Early Visual Concept Learning with Unsupervised Deep Learning
Automated discovery of early visual concepts from raw image data is a major open challenge in AI research. Addressing this problem, we propose an unsupervised approach for learning disentangled representations of the underlying factors of variation. We draw inspiration from neuroscience, and show how this can be achieved in an unsupervised generative model by applying the same learning pressures as have been suggested to act in the ventral visual stream in the brain. By enforcing redundancy reduction, encouraging statistical independence, and exposure to data with transform continuities analogous to those to which human infants are exposed, we obtain a variational autoencoder (VAE) framework capable of learning disentangled factors. Our approach makes few assumptions and works well across a wide variety of datasets. Furthermore, our solution has useful emergent properties, such as zero-shot inference and an intuitive understanding of "objectness".

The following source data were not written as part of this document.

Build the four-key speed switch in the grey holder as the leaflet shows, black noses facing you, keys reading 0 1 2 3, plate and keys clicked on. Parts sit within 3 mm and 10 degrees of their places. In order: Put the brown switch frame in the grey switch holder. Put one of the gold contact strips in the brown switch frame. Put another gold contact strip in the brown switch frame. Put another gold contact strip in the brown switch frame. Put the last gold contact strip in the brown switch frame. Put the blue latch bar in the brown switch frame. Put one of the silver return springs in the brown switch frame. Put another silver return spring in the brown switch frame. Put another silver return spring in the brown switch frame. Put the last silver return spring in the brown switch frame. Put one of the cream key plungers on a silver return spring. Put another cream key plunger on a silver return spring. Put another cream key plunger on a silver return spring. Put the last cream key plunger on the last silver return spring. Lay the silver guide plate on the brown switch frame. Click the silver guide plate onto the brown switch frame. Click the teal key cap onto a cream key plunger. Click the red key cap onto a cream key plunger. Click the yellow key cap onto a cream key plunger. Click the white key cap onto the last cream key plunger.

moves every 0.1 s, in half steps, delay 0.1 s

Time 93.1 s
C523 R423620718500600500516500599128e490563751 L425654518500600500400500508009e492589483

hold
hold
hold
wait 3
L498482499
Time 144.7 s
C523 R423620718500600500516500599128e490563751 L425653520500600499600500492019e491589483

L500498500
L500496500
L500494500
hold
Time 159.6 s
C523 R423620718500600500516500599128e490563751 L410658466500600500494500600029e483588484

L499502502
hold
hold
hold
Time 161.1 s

Irina Higgins is a Research Scientist at Google DeepMind, where she works in the Neuroscience team. Her work aims to bring together insights from the fields of machine learning and neuroscience to advance artificial intelligence. Before joining DeepMind, Irina was a British Psychological Society Undergraduate Award winner for her achievements as an undergraduate student in Experimental Psychology at Westminster University, followed by a DPhil at the Oxford Centre for Computational Neuroscience and Artificial Intelligence, where she focused on understanding the computational principles underlying speech processing in the auditory brain. During her DPhil, Irina also worked on developing poker AI, applying machine learning in the finance sector, and working on speech recognition at Google Research.